= Operations Enhance and Enhance Plus =

US operations in the Vietnam War in 1972

Operations Enhance and Enhance Plus in the Vietnam War transferred large quantities of United States military equipment and bases to the South Vietnamese government in advance of the Paris Peace Accords which ended American involvement in the war. The two operations were conducted between May and December 1972.

==Operation Enhance==
In late March 1972, North Vietnam launched the Easter Offensive against South Vietnam. The communist objective was to weaken the South Vietnamese armed forces, capture additional South Vietnamese territory and weaken American resolve to continue to assist South Vietnam. The Easter Offensive was carried out in the context that North Vietnam was negotiating a peace agreement with the United States and wished to strengthen its position in South Vietnam prior to completing the agreement.

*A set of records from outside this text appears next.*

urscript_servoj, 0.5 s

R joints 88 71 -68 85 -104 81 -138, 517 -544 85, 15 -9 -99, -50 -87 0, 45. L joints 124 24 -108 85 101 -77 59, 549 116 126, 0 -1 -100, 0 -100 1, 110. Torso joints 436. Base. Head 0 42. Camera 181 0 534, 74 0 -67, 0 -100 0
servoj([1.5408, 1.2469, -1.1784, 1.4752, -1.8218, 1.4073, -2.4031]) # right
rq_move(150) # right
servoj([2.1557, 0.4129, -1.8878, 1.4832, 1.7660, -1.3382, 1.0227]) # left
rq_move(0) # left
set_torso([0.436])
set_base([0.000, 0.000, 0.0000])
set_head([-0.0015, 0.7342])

The Easter Offensive put the military forces of South Vietnam under intense pressure. After the fall of the provincial capital of Quang Tri and the capability of the South Vietnamese to stave off North Vietnam in doubt, U.S. President Richard Nixon on 17 May directed that a maximum of U.S. equipment and material be given to South Vietnam as quickly as possible. On 19 May, Nixon approved a list of equipment to be provided to South Vietnam by 1 August and Project Enhance began. Nixon also wanted to build up South Vietnamese military equipment so that, if the anticipated peace agreement declared a moratorium on introducing new military equipment, South Vietnam would have adequate supplies.

Operation Enhance provided South Vietnamese armed forces with artillery and anti-tank weapons, 69 helicopters, 55 jet fighters, 100 other aircraft, and 7 patrol boats. The equipment provided to the Army of the Republic of Vietnam (ARVN) included 2 air defense artillery battalions, 3 175mm artillery battalions, two M48A3 tank battalions and 141 BGM-71 TOW anti-tank missile launchers.

==Operation Enhance Plus==
On 20 October 1972 Nixon ordered additional U.S. military equipment to be delivered to South Vietnam. Nixon anticipated that a peace agreement would be concluded shortly and that the agreement would ban an expansion of military aid to South Vietnam and permit only a one-for-one replacement of military equipment. He wanted the South Vietnamese to have a maximum of equipment on hand before the restrictions in the peace agreement took place. The last shipment of equipment arrived on 12 December and the peace agreement was not concluded until 27 January 1973.

The equipment transfers to South Vietnam consisted of 234 F-5A and Cessna A-37 Dragonfly fighter planes, 32 Lockheed C-130 Hercules transport planes, 277 UH-1H helicopters, 72 tanks, 117 armored personnel carriers, artillery and 1,726 trucks. The cost of the equipment was about $750 million ($5.7 billion in 2015 dollars). Moreover, most of the U.S. supplied equipment of two departing South Korean divisions (approximately 38,000 men) was also given to South Vietnam. In addition, the U.S. transferred title of its military bases in South Vietnam and all the equipment on the bases to South Vietnam.

The Kelly Air Force Base history writes that the San Antonio Air Materiel Area was deeply involved in Enhance Plus. It helped transfer A-37, F-5E Tiger II, and T-38 Talon aircraft, engines, and spares. Nearly every directorate at Kelly contributed to this effort. The San Antonio Air Materiel Area set several records during this period. In addition to the transfer of A-37s, F-5s, and T-38s, over 18.3 million pounds of cargo were sent on 232 missions using C-141, C-5 Galaxy, Boeing 707 and Douglas DC-8 aircraft. Air Force Headquarters congratulated all concerned for their support in this project. They said it was proud of the ability shown by all air logistics centers and other activities to get the job done in spite of the critical time, worldwide scope of the operation, and the many actions which had to be completed.

==Impact==
As a result of Operations Enhance and Enhance Plus, South Vietnam at the end of 1972 had the fourth largest air force in the world. However, the ability of the South Vietnamese to use all this equipment and to maintain it was much in doubt. An adviser to President Nguyen Van Thieu said that the operations had political value as a sign that the U.S. would not abandon South Vietnam"

The Paris Peace Accords, signed by all parties to the war on 27 January 1973 prohibited replacement of military equipment in South Vietnam except on a one-for-one basis and ended large transfers of military equipment from the United States. The agreement also required the withdrawal of nearly all U.S. military personnel although the US would retain several thousand civilian advisers in South Vietnam.